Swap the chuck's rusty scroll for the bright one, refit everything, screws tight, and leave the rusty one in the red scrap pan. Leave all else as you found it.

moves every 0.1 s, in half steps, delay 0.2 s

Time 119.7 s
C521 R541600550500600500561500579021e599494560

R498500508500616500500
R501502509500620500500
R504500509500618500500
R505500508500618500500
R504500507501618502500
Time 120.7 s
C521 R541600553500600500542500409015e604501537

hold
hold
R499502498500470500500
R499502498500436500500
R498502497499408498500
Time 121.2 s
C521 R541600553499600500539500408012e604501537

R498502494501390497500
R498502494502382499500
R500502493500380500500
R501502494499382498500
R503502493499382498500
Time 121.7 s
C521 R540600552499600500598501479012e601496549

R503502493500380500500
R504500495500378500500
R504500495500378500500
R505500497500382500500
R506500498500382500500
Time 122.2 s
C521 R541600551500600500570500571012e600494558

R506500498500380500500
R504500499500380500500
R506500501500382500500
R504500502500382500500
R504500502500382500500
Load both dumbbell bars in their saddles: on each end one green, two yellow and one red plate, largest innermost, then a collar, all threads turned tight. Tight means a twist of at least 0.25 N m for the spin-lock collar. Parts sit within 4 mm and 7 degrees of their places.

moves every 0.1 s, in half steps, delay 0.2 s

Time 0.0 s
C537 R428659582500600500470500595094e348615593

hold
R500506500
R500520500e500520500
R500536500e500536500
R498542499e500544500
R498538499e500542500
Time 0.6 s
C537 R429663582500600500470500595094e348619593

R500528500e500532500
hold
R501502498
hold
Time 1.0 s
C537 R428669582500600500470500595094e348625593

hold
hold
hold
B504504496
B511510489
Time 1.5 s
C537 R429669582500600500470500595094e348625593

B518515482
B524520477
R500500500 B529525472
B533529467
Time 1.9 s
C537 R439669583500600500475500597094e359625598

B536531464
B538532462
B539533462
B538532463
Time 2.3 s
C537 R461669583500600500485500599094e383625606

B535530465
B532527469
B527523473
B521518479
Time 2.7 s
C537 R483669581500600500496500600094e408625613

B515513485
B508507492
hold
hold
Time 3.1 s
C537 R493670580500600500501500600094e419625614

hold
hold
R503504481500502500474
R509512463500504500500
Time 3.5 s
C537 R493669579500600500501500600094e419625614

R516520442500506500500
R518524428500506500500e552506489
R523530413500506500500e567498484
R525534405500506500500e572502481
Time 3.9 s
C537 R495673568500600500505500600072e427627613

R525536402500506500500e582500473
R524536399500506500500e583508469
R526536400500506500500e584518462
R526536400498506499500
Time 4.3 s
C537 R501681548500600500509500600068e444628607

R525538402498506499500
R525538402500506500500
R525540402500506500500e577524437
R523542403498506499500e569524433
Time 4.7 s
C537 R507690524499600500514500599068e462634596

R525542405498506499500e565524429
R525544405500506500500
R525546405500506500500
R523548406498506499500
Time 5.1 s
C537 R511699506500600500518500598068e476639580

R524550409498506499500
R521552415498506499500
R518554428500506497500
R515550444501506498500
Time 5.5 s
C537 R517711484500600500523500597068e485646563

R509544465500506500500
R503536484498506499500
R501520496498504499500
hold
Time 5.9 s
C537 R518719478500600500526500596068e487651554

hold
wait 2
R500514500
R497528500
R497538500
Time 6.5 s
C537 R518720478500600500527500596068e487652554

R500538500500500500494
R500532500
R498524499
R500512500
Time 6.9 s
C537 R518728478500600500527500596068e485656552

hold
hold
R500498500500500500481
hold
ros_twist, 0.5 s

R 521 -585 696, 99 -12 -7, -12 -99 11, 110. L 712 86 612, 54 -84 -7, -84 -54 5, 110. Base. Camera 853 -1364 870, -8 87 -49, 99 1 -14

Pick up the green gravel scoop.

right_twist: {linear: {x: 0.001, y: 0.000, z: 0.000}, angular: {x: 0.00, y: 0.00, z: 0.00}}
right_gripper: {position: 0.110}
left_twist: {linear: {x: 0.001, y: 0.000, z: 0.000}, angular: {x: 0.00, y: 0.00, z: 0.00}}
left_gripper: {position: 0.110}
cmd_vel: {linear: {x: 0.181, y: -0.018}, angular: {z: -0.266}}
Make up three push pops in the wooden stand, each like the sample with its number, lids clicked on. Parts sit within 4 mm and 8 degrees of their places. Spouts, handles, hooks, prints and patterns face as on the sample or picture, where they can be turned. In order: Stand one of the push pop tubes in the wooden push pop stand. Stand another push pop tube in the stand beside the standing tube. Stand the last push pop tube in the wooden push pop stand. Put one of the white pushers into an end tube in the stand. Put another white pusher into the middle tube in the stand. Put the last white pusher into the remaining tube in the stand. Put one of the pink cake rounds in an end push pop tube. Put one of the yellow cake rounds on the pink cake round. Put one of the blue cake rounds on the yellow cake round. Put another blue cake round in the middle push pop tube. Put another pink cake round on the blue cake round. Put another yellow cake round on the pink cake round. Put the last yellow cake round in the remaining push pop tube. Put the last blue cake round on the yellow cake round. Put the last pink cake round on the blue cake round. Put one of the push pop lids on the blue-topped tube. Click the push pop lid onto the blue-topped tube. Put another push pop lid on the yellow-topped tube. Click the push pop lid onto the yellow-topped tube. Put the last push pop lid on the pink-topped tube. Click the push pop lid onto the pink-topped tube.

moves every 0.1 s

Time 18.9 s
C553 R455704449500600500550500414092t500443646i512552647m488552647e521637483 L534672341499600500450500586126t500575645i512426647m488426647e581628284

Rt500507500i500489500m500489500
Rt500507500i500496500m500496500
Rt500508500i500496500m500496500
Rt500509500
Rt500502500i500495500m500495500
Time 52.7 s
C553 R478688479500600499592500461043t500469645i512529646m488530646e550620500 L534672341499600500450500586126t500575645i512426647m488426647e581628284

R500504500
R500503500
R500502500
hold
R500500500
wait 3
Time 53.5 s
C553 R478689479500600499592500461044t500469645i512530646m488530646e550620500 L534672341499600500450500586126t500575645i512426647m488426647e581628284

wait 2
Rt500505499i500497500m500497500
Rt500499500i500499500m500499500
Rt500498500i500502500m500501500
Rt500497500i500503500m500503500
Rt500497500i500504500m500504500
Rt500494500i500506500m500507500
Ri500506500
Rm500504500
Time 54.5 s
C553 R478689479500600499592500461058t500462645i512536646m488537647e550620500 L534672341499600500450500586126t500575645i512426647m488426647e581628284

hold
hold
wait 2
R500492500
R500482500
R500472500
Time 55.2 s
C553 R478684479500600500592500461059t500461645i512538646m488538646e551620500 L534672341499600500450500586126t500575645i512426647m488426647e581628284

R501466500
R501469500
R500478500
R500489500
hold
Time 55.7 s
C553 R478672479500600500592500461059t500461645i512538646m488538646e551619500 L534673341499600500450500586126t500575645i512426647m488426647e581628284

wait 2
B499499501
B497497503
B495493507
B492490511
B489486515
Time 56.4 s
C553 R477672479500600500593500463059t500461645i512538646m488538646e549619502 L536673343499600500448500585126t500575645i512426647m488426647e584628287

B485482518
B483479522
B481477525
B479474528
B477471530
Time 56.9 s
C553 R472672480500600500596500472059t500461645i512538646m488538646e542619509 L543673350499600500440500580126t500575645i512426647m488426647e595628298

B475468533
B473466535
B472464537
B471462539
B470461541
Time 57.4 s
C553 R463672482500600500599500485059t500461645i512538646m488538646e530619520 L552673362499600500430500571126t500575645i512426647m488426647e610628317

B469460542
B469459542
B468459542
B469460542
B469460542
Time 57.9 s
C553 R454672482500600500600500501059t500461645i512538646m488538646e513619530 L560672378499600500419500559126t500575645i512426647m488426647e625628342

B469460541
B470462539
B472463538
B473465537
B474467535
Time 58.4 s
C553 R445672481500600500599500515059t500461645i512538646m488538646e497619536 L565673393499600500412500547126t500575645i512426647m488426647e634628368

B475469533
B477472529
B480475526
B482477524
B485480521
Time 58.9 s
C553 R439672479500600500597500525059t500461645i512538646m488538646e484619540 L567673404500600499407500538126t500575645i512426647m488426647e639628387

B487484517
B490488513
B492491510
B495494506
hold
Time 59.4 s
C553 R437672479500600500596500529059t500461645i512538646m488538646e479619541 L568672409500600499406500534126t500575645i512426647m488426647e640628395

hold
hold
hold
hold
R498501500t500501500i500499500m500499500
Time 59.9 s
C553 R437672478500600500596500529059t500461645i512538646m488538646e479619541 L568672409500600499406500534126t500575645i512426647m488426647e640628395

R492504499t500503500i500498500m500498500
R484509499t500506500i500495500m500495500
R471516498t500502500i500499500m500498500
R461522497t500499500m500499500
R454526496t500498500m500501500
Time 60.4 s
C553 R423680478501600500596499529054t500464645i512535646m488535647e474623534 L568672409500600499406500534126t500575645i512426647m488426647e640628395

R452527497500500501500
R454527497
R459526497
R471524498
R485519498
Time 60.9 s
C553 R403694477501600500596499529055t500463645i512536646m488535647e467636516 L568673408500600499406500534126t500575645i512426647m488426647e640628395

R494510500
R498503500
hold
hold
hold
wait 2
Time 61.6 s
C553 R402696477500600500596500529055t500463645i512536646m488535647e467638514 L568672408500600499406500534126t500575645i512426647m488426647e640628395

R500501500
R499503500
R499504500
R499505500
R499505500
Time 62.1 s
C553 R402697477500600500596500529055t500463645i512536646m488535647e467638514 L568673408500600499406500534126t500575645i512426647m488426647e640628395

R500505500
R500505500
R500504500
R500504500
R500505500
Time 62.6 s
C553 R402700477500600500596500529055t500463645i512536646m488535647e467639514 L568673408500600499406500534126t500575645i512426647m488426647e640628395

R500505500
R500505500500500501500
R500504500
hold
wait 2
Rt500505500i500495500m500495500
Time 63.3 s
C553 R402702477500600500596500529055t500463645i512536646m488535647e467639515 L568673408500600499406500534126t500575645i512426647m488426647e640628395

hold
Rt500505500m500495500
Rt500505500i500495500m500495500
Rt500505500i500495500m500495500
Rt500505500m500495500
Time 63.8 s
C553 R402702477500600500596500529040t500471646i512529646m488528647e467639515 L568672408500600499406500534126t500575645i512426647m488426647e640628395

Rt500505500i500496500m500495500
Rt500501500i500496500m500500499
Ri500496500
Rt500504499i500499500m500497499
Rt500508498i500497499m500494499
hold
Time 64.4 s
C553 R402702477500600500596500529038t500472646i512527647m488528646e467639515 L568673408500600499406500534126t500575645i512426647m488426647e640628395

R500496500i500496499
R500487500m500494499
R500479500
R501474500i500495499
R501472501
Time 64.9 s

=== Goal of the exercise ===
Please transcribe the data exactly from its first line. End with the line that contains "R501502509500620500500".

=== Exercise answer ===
Swap the chuck's rusty scroll for the bright one, refit everything, screws tight, and leave the rusty one in the red scrap pan. Leave all else as you found it.

moves every 0.1 s, in half steps, delay 0.2 s

Time 119.7 s
C521 R541600550500600500561500579021e599494560

R498500508500616500500
R501502509500620500500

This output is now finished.